Bu halde taşınmaz miras bırakanın terekesine dahildir. TMK.nun 640/2 ve 702/2 maddelerine göre, mirasçılar terekeye elbirliği ile sahip olurlar ve bütün haklar üzerinde birlikte tasarruf ederler. Elbirliği mülkiyeti devam ettiği sürece tasarrufi işlemlerde tüm ortakların oybirliği ile karar vermeleri gerekir. Dava açmakta tasarrufi bir işlem olduğuna göre, mirasçılardan birisinin terekeye dahil bir malın tapusunun iptaline ve kendi adına tescili isteğine ilişkin dava açması mümkün olmadığı gibi bu yönde bir davaya diğer mirasçıların oluru ile devam edilmesi de mümkün değildir.
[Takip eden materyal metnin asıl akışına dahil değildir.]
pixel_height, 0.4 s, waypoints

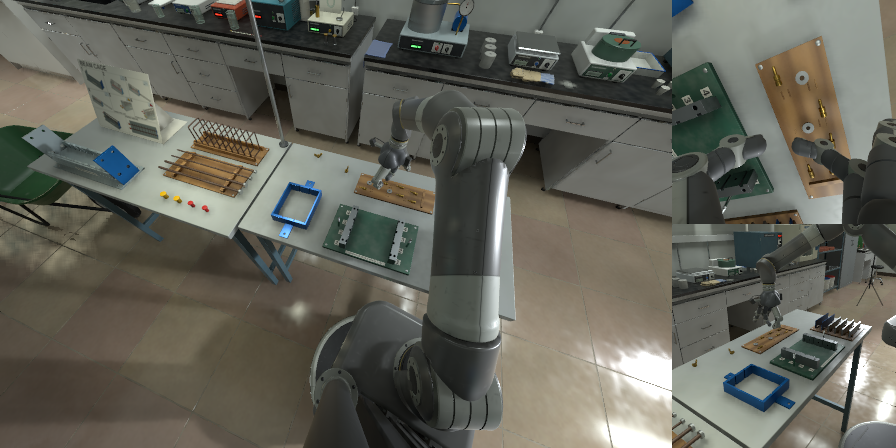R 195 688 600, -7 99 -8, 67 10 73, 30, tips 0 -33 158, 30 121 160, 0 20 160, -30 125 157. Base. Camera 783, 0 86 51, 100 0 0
Somut olayda öncelikle davacının babasına ait veraset belgesinin temini ile davacı dışında başka mirasçıların tespiti halinde yukarıda yapılan açıklamalar uyarınca taşınmazın davacıya babasından ne şekilde intikal ettiği (satış, bağış, paylaşım vb.) açıklığa çıkarılmalı, davacının babası ile arasında taşınmazın kendisine intikalini sağlayacak satış, bağış vb. hukuki bir ilişkinin bulunamaması halinde dava şartı yokluğundan davanın reddine, bu yönde intikali sağlayan hukuki bir ilişkinin varlığı veya davacının miras bırakanın tek mirasçısı olması halinde ise davanın şimdiki gibi kabulüne karar verilmesi gerekirken eksik inceleme ve araştırma ile yazılı şekilde hüküm kurulmuş olması doğru olmadığı gibi, mahkemece birleşen dava konusu 313 ada 4 parsel hakkında olumlu ya da olumsuz bir karar verilmemiş olaması da doğru değildir.
Yukarıda açıklanan nedenlerle davalı ... vekili ile ... tereke temsilcisinin temyiz itirazları yerinde görüldüğünden kabulü ile yerel mahkeme hükmünün 6100 sayılı ...nun Geçici 3. maddesi yollaması ile halen yürürlükte bulunan 1086 sayılı HUMK.nun 428.maddesi uyarınca BOZULMASINA, istekleri halinde 148,50 TL peşin harcın davalılardan ... mirasçılarına ve 18,40 TL peşin harcın da davalı ..."a iadesine 26.04.2012 tarihinde oybirliğiyle karar verildi.